Ante o desastre Bolsonaro, com seus golpismos e supostos esquemas financeiros — o Poder Executivo é uma máquina de produzir corrupção —, a mídia afastou-se dele de vez (na verdade, nunca foi muito próxima) e passou a combatê-lo.

O Supremo Tribunal Federal, ao tornar Bolsonaro inelegível, mostrou que a democracia também sabe se vingar. A vingança da democracia é legal, ou seja, usa, corretamente, a lei para se defender.

O próximo passo é levar Bolsonaro à cadeia? Tudo indica que sim.
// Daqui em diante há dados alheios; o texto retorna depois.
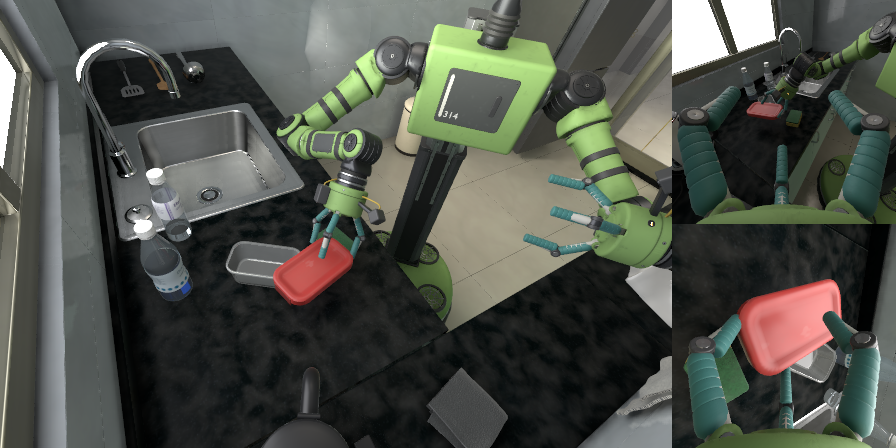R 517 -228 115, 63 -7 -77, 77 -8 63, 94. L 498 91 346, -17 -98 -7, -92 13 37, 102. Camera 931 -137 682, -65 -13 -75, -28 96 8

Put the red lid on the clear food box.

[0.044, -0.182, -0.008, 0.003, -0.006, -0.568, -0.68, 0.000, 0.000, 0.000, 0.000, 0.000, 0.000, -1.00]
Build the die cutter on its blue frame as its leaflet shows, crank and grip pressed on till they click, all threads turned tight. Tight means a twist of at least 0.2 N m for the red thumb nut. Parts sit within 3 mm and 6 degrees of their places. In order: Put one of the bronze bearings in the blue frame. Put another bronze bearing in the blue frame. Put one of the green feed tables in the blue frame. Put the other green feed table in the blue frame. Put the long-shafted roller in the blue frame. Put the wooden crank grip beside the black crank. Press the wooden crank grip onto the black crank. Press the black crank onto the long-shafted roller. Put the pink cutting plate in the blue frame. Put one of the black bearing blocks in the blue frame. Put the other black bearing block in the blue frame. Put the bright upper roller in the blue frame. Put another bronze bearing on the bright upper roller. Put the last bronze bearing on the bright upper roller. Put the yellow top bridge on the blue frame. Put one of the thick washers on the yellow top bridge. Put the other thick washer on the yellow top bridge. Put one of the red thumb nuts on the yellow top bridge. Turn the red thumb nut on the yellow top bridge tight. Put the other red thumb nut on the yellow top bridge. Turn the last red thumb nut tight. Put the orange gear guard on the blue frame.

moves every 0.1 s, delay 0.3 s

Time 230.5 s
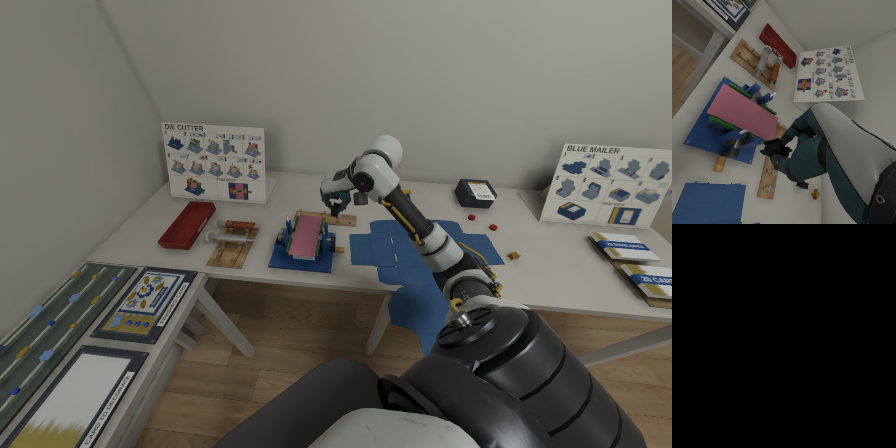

Mas não a uma prisão qualquer, e sim a uma detenção substanciada pelo carimbo de que se corrompeu. O tenente-coronel Mauro Cesar Barbosa Cid, de 44 anos, protegeu Bolsonaro por algum tempo, mas não quer ficar preso, com uma possível pena mais alta, para “salvar” o ex-chefe. E não quer o pai, um general, contaminado pelo bas-fond do ex-presidente.

E, no final, o que vai acontecer? Não dá para saber, claro. Se a bola de cristal de um jornalista é a razão, não há como prever o futuro. Mas parece óbvio que os equívocos de Bolsonaro jogaram a mídia no colo de Lula da Silva. De graça.

Mas, insistamos, seria interessante dividir a tela da tevê mostrando o que a mídia dizia de Lula da Silva e sua turma e o que está dizendo agora de Bolsonaro e sua turma. Seria instrutivo, no mínimo, a respeito do comportamento — supostamente objetivo — do jornalismo patropi.